Strictly speaking, the bell curve is only appropriate if the measures can take on fractional values. A more appropriate probability density curve can be the "binomial distribution", in the case that the measures can only be whole numbers (as usually occurs with test scores). The mathematical expression for the binomial distribution is

y(i)=N!/(i!(N-i)!) pⁱ (1-p)^N-i

where p is the probability of a particular outcome and N generally describes the number of independent trials or repetitions of a random experiment [7]. In the case where p is close to 0.5, this distribution resembles a "bell curve" for any value of N.

The exclamation mark, as in N!, has a special meaning in mathematics. It is called "factorial" and means that all integers from 1 to N are multiplied together. For instance, 3!=1x2x3=6. To make a graph of the above equation, we need to choose values for both N and p. References [1,2] call N the "degrees of freedom". Reference 5 claims that the binomial distribution is a good fit for observed impostor scores in iris scanning. References [1-3] indicate that the binomial distribution should be chosen with N= 266 and p= 0.499 [1,3]. We hypothesize that other distributions fitting the observed values are very possible. Figure 2 shows this curve with the i-axis (labeled "SCORE") normalized by division by N. The area under the curve between any two points on the "score" axis is the probability that an impostor score lies on that interval.

What is the performance of a device with such an impostor distribution? We can’t yet say. Device performance is related to both impostor and genuine distributions[6,7]. Without knowledge of the genuine distribution, no statements regarding "false match" and "false non-match" rates can be made, which are the undisputed measures of biometric system performance. Consider a biometric device where genuine and impostor distributions are both characterized by a binomial distribution with N=266 and p= 0.499. The genuine and impostor distributions are identical. We use this extreme case to demonstrate that the "degrees of freedom" is insufficient to characterize performance. The "false match" and "false non-match" error rates in this case are graphed as a "Receiver Operating Characteristic" curve in Figure 3. In this case, the equal error rate is 50%. Increasing the "degrees of freedom" for both densities does not increase the accuracy of the device. Figure 4 shows identically overlapping genuine and impostor distributions with 532 "degrees of freedom". The "Receiver Operating Characteristic" curve is absolutely unchanged and is still given by Figure 3. The equal error rate is still 50%. Clearly, in this limiting case, error rates are independent of "degrees of freedom".

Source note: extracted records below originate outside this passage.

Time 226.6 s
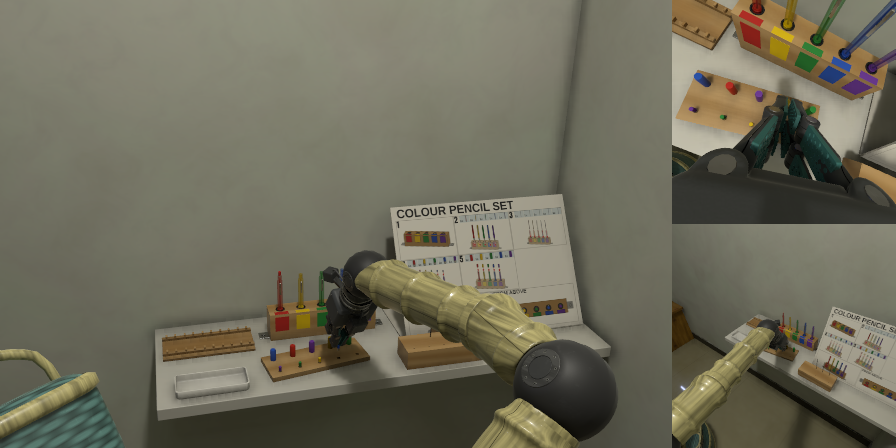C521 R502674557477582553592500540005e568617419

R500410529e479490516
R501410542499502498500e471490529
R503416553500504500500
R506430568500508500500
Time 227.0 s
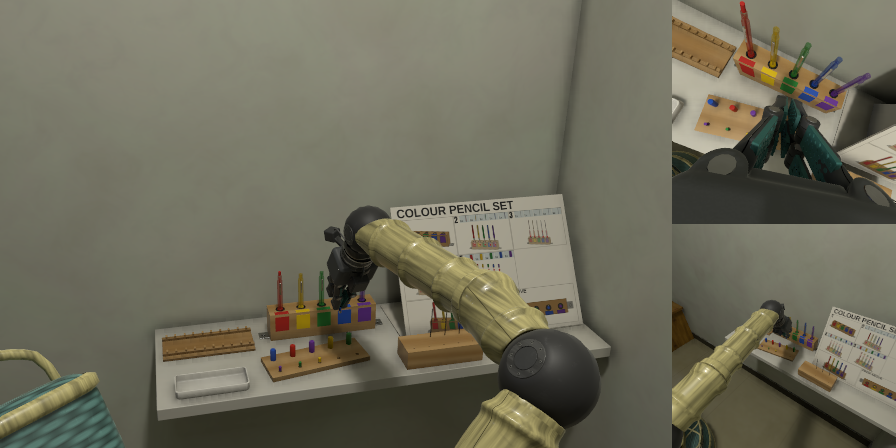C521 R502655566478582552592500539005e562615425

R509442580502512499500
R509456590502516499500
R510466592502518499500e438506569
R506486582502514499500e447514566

We might seek to correct the assertion that "degrees of freedom" is a measure of device performance by incorporating the difference in the parameter p between the genuine and impostor binomial distributions. This difference is also important and that together N and the two p values characterize the performance of any device. Even this would not be generally correct because most devices do not have probability densities characterized by the binomial distribution. Figure 5 shows the impostor distribution developed in one test of fingerprinting [8]. Figure 6 shows the impostor distribution developed in an unpublished test of a hand-based biometric device. Neither of these densities is not adequately modeled by the binomial distribution, so the concept of "degrees of freedom" cannot be applied in a discussion of error rates for these devices.

Several related concepts in classical pattern recognition theory are well established for measuring the separation of two distributions of classes, when the classes are "bell" shaped. Let's first model the genuine distribution grossly with mean probability p₁ and variance s₁² and the impostor distribution grossly with mean probability p₂ and variance s₂². This gross modeling of the distributions, however, has been shown wrong in many large-scale, realistic applications.

The first of these separation measures is the Fisher ratio [10], which attempts to measure the overlap between two distributions. Overlap is based on two things: the separation between the distributions and the width of the distributions. Fisher’s discriminant is based on the ratio of inter-class separation over the average intra-class spread.

F = (p₁+ p₂)² /(s₁²+s₂²)

This is clearly related to the "decidability" index, defined originally in [11] as,

d’=|p₁- p₂|/s

where s₁² = s₂² = s². This concept was expanded by [12] to include cases where the distributions have different variances as

D^1/2 = |p₁- p₂| /((s₁²+s₂²)/2)^1/2

Information theory provides yet another dissimilarity measure between two classes, known as divergence, I. Divergence is the total average information for discriminating one class from another [13]. This measure has been successfully applied already in biometrics for speaker identification [14]. Interestingly, when the two distributions are bell curves with same widths, s₁² = s₂² = s², then the divergence measure, I, is similar to the previous measures, and is given by

I= (p₁- p₂)²/s²

Two biometric devices can be compared using these measures only if the genuine and impostor distributions for both devices have similar shapes. If the distributions of the two devices are dissimilar, none of these provides a comparative measure of device performance. Figures 5 and 6 show impostor distributions that depart significantly from the binomial distribution used to model the impostor distribution of iris scanning. In general, due to the difference in distributional shapes, biometric devices cannot be compared using any of these measures.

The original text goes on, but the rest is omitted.